楠田さんは兵庫県加西市出身で、現在は神戸在住。フリーランスのモビリティジャーナリストとして、ウェブ記事の執筆、書籍の出版、各地の交通検討会の委員、企業への相談・提案など幅広く活動しています。そのきっかけは、自動車新聞社で働いていたときに兵庫県西宮市の交通に関する検討会に声がかかったことでした。


祖母の免許返納が教えてくれたこと

活動の原点には個人的な体験があります。祖母が免許返納した後、買い物にも行けず寂しそうにしている姿を見て、同じように困っている人たちのために何とかしたいと思ったそうです。その思いから「移動貧困社会からの脱却」という書籍を執筆されました。

 

スイスで目撃した「個人を中心に設計された社会」

スイス留学の経験も大きな転機となったといいます。そこで目にしたのは、日本とは全く異なる社会の仕組みでした。障害のある人が制約なく生活でき、周囲がサポートする環境、短い労働時間で自由な働き方ができること、そして個人を中心に社会の仕組みが設計されていることに衝撃を受けたそうです。

特に印象的だったのは交通システムの違い。日本ではバス、鉄道、タクシーがバラバラに計画されているのに対し、ヨーロッパでは全体的に設計され、移動手段が戦略的に配置されていたとのこと。日本では各交通事業者が個別に事業を行っているため、全体的なまとまりがないように感じられるといいます。

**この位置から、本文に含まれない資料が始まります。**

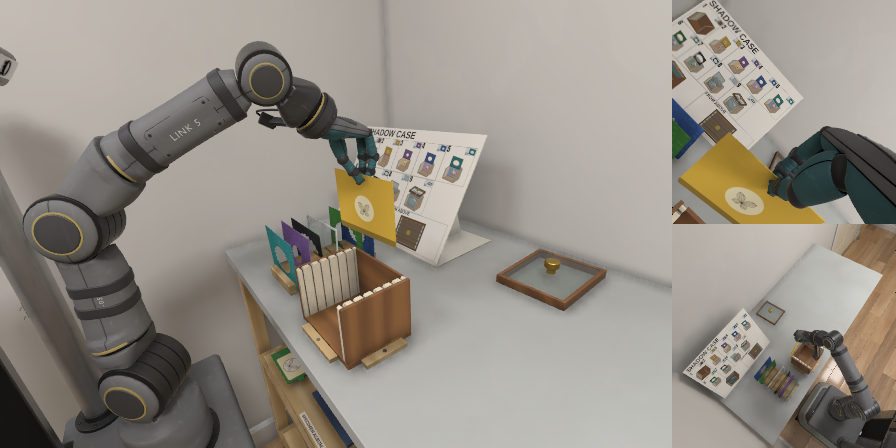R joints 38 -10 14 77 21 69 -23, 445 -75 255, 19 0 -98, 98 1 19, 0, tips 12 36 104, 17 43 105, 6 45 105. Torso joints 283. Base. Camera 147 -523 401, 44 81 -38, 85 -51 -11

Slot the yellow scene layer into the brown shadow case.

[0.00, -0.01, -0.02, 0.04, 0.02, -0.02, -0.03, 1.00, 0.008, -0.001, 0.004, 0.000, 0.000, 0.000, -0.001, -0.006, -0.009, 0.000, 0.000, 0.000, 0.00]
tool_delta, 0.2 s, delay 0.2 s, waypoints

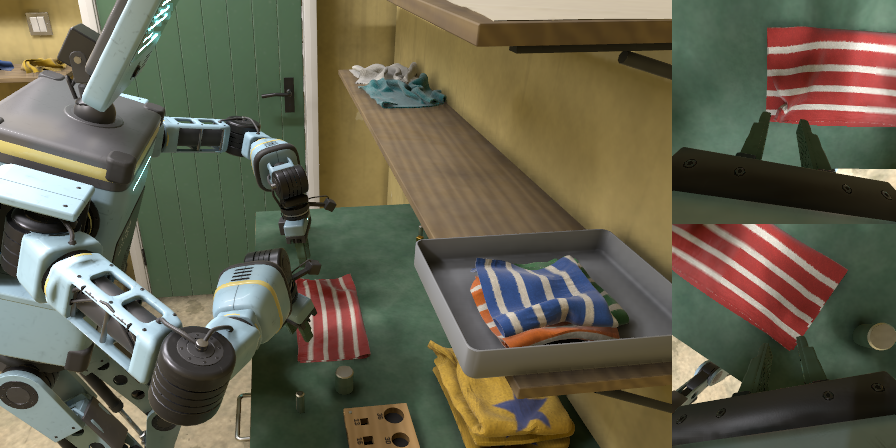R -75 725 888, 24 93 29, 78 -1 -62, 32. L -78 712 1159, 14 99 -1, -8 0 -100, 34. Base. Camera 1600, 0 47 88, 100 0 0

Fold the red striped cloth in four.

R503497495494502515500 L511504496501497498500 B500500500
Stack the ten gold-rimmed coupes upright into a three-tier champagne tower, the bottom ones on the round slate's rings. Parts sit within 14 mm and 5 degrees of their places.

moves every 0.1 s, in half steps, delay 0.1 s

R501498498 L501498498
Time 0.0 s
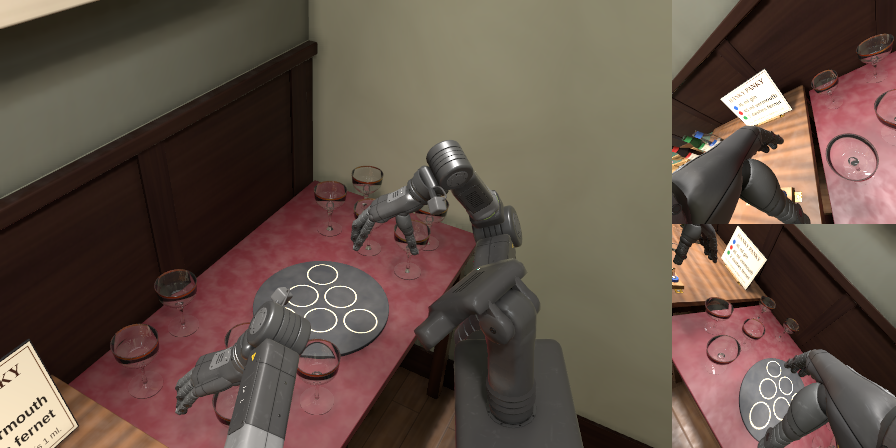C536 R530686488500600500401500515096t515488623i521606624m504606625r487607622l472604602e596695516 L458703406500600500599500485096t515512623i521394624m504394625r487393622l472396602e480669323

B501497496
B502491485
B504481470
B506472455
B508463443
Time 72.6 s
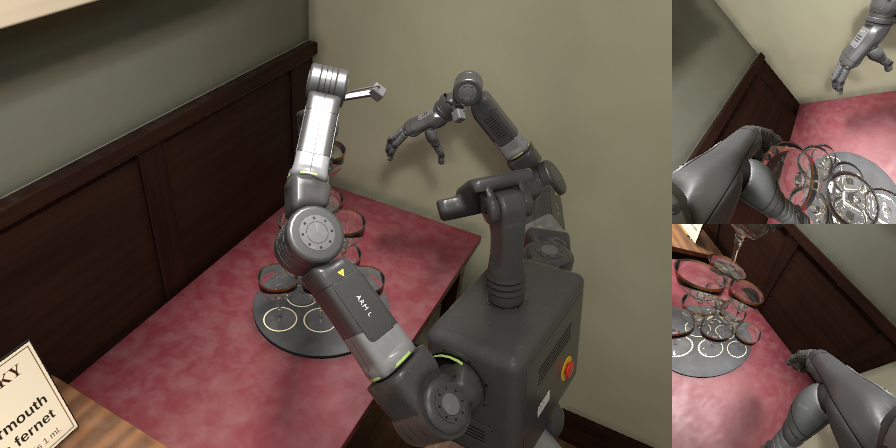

楠田さんは現在、自転車の通学路整備にも力を入れています。小学校の通学路は整備されていますが、中高生の通学路は市町村をまたぐため管理が難しく、事故で亡くなる高校生もいるという深刻な状況です。滋賀県は平坦な地形なので、自転車をもっと活用すべきだと提案しています。

また、2026年初めに発行予定の書籍では、フランスの先進的な交通計画を紹介する予定だそうです。フランスではデータに基づく地域交通計画が作られており、交通だけでなく都市計画、商業施設、学校、観光施設などが全体的にネットワークで繋がっています。さらに、大学で交通を学ぶ人材育成プログラムがあり、その専門家が自治体や交通事業者に提案できる力を持っているそうです。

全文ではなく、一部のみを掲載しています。